A companhia francesa espera que o negócio a permita reequilibrar as contas reforçando sua presença no mercado automobilístico chinês, onde ela já tem parceria com a Dongfeng. O objetivo é triplicar até 2020 o volume de produção da subsidiária chinesa DPCA, para 1,5 milhão de veículos por ano. A verba estatal deve ajudar a PSA a recuperar sua capacidade de investimento no mercado europeu.

Expansão aérea

O prolongamento do contrato de Tianjin, principal operação do grupo fora da Europa, permitirá a Airbus reforçar sua presença na China, que já responde por 20% das comandas. Um acordo paralelo deve ajudar a fabricante a realizar este objetivo: a empresa conseguiu que as autoridades chinesas assinassem uma flexibilização das regras chinesas para o tráfego aéreo, condição essencial para desenvolvimento do mercado local.

A Airbus deve ainda abrir uma nova unidade chinesa de produção, que produzirá cabines para a aeronave A330 e poderá potencializar os negócios locais, e transformar Tianjin em uma base de exportação para outros países asiáticos.

Relações bilaterais

"No plano bilateral, temos excelentes relações", declarou Hollande no início do encontro desta quarta-feira. Ele ressalvou no entanto que as duas potências têm o "dever" de reequilibrar seu comércio exterior. Em 2013, a balança comercial fechou em 26 bilhões de euros negativos para o lado francês - o que representa quase 40% de todo o déficit do país.

Hollande pretende rever esta situação por meio de negócios nas áreas em que os dois países já colaboram tradicionalmente, como a energia nuclear civil e a aeronáutica, mas também em novos setores, como o agroalimentar, a cidade sustentável e a tecnologia. "Nossa ambição", afirmou, "não é simplesmente multiplicar as trocas, mas também os investimentos".

Pompa histórica para acordos históricos

Xi Jinping e sua mulher, a cantora pop Peng Liyuan, foram recebidos pessoalmente por François Hollande no Hotel Nacional dos Invalides, na margem esquerda do Rio Sena, uma honra inédita. Depois da execução dos hinos nacionais dos dois países, os chefes de Estado partiram para o palácio do Eliseu - sede da presidência francesa - em um mesmo carro, escoltados por 104 cavaleiros da Guarda Republicana, vestidos em uniformes de gala.

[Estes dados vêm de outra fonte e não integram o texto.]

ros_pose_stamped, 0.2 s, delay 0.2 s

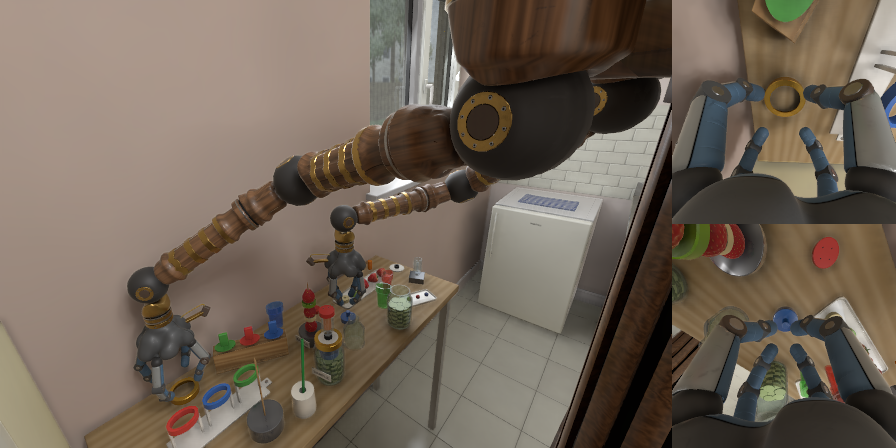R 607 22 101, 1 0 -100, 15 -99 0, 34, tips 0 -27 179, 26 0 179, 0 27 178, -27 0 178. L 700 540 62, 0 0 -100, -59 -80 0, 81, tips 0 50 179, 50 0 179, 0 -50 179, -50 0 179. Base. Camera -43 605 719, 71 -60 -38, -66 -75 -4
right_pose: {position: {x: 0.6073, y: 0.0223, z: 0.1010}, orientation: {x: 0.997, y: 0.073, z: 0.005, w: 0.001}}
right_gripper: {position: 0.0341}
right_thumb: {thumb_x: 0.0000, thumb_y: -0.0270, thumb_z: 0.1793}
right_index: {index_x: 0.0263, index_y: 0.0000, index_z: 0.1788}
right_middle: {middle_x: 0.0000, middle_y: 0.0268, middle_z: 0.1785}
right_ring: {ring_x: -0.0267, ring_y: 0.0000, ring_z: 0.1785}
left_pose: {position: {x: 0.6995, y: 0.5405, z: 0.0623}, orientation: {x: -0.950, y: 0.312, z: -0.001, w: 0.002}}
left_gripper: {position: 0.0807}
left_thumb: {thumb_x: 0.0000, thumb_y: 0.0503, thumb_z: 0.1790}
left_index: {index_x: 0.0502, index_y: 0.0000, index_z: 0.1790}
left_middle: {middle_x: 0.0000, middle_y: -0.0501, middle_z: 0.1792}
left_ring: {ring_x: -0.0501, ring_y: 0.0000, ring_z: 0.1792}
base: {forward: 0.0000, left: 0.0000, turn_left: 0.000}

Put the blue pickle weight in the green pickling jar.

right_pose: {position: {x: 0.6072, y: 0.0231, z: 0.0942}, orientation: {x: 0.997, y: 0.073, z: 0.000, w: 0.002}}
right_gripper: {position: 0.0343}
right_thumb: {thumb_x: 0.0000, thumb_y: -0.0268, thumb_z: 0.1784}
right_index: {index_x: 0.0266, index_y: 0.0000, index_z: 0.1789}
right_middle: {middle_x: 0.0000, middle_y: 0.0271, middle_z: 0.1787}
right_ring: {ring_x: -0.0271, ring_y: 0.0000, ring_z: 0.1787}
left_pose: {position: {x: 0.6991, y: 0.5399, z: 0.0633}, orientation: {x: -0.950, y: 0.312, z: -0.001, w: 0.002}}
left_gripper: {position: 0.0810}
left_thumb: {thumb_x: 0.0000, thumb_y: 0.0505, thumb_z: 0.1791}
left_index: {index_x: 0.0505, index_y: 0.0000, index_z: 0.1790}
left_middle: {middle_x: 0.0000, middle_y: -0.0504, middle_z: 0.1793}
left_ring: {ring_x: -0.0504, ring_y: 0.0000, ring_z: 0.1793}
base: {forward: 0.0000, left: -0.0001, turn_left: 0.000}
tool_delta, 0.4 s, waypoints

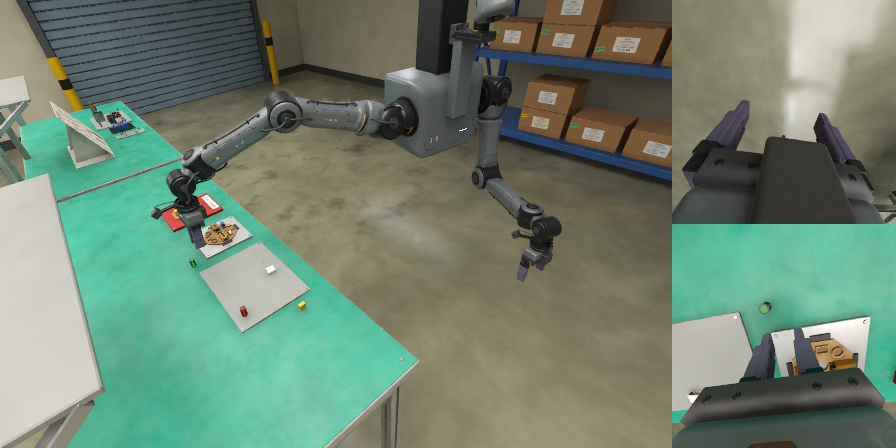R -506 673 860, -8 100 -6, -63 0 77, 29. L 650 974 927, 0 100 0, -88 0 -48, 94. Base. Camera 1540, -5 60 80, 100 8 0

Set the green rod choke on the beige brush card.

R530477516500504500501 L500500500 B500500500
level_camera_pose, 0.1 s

Na véspera da visita à Paris, Jinping visitou a cidade de Lyon (centro-leste), principal destino dos estudantes chineses na França. Lá, ele afirmou que o objetivo de sua visita era "planejar conjuntamente o futuro, de forma que as relações sino-francesas sejam relançadas e obtenham progressos ainda mais importantes".

Na quinta-feira, o casal presidencial chinês participará de um jantar de gala e assistirá a um concerto na Ópera Real do Castelo de Versailles, em que será executada uma série de obras chinesas, além dos Contos de Hoffman, ópera de Jacques Offenbach baseada em textos do escritor E.T.A. Hoffman.

Depois da França, Xi Jinping segue sua turnê europeia em Berlim e Bruxelas.